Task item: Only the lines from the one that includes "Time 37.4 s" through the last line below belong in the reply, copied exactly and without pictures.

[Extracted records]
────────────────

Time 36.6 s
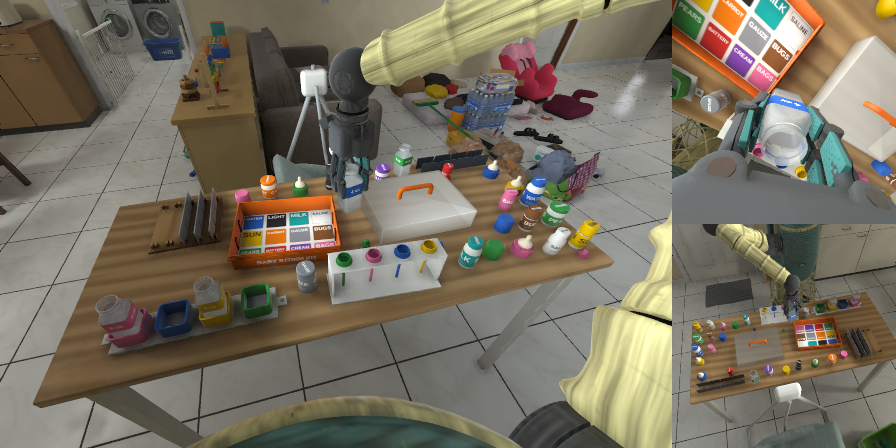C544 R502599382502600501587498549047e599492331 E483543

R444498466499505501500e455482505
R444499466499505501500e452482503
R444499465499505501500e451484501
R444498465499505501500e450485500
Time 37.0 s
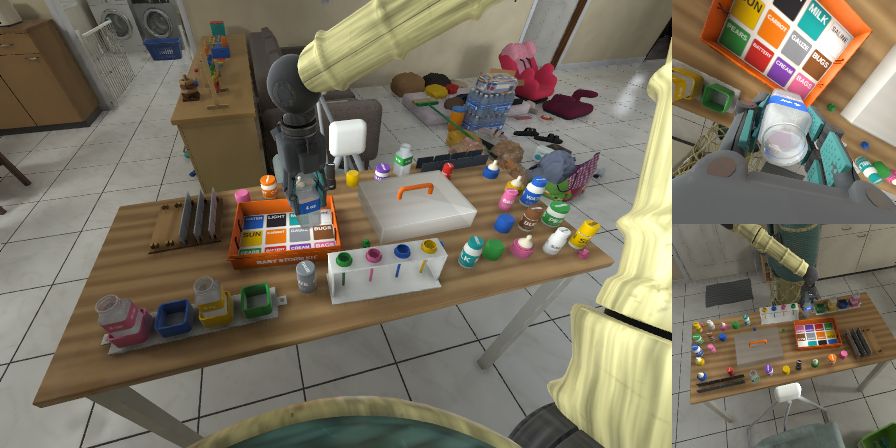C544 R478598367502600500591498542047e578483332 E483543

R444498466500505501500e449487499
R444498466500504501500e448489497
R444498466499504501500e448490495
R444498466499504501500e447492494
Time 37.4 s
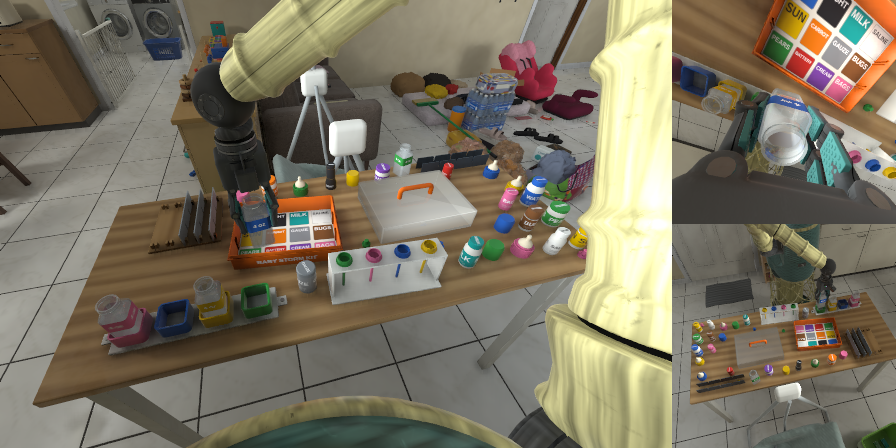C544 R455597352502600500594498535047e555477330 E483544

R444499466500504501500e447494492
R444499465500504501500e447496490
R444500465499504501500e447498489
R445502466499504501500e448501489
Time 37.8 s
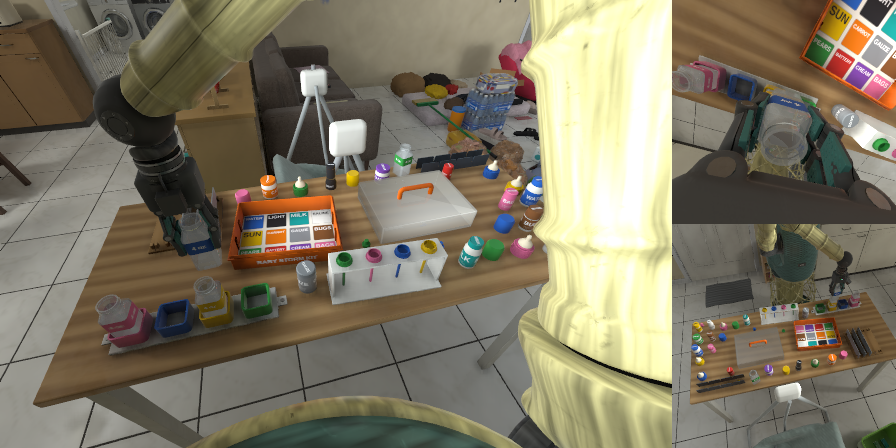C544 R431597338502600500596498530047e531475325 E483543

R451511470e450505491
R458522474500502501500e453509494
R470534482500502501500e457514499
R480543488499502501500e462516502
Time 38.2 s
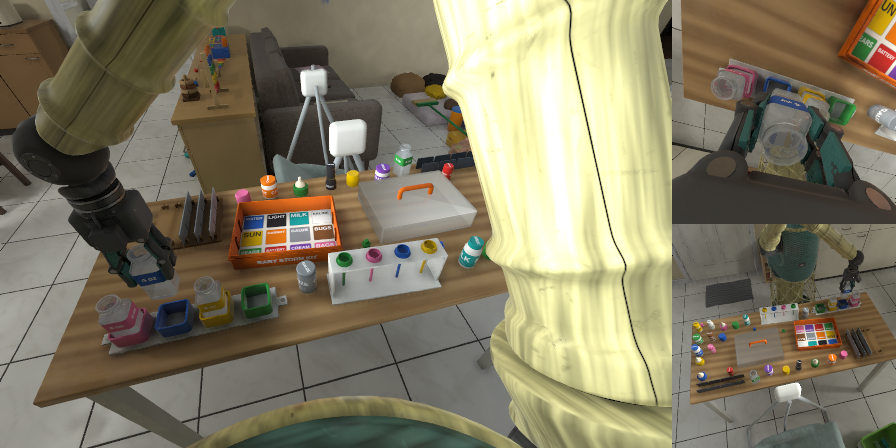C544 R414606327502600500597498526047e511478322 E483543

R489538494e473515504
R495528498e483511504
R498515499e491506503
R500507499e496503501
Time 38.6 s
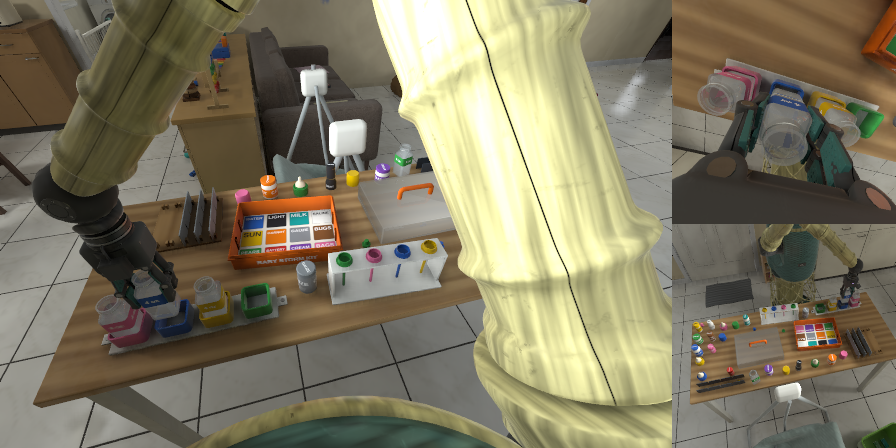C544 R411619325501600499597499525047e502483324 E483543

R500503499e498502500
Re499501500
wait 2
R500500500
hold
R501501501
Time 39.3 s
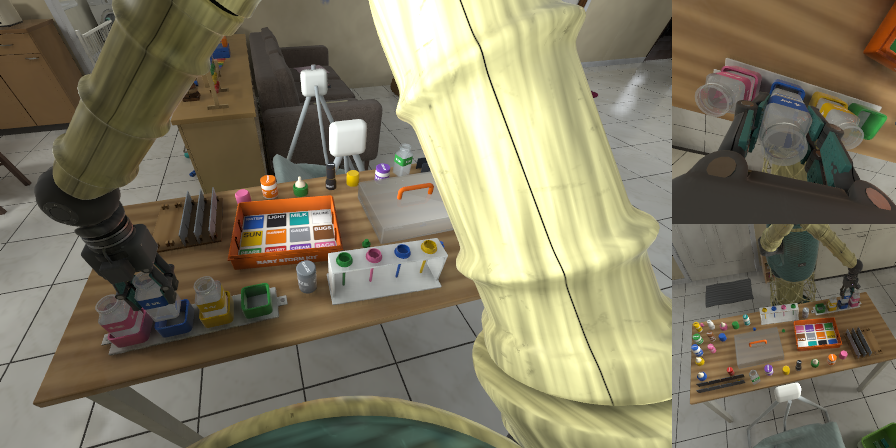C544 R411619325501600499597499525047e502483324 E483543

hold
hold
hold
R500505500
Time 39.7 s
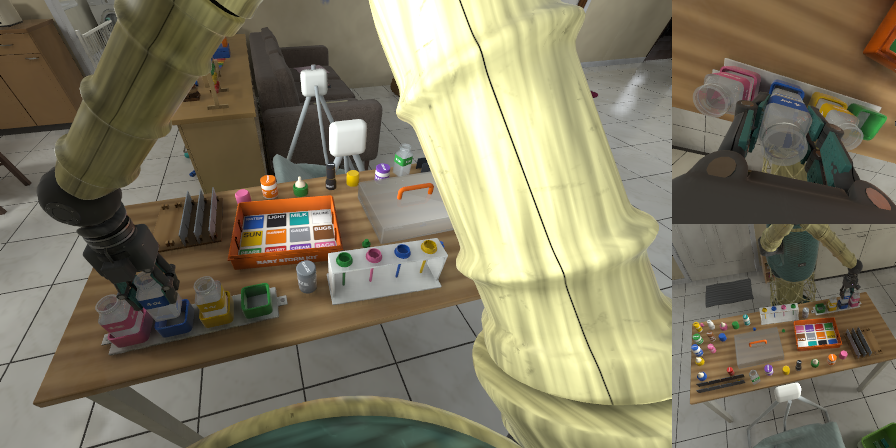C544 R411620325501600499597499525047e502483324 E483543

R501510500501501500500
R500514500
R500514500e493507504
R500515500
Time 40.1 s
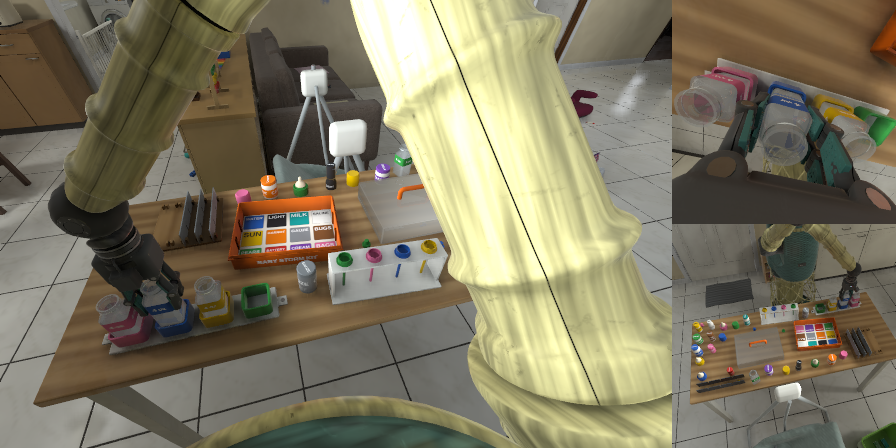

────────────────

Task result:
Time 37.4 s
C544 R455597352502600500594498535047e555477330 E483544

R444499466500504501500e447494492
R444499465500504501500e447496490
R444500465499504501500e447498489
R445502466499504501500e448501489
Time 37.8 s
C544 R431597338502600500596498530047e531475325 E483543

R451511470e450505491
R458522474500502501500e453509494
R470534482500502501500e457514499
R480543488499502501500e462516502
Time 38.2 s
C544 R414606327502600500597498526047e511478322 E483543

R489538494e473515504
R495528498e483511504
R498515499e491506503
R500507499e496503501
Time 38.6 s
C544 R411619325501600499597499525047e502483324 E483543

R500503499e498502500
Re499501500
wait 2
R500500500
hold
R501501501
Time 39.3 s
C544 R411619325501600499597499525047e502483324 E483543

hold
hold
hold
R500505500
Time 39.7 s
C544 R411620325501600499597499525047e502483324 E483543

R501510500501501500500
R500514500
R500514500e493507504
R500515500
Time 40.1 s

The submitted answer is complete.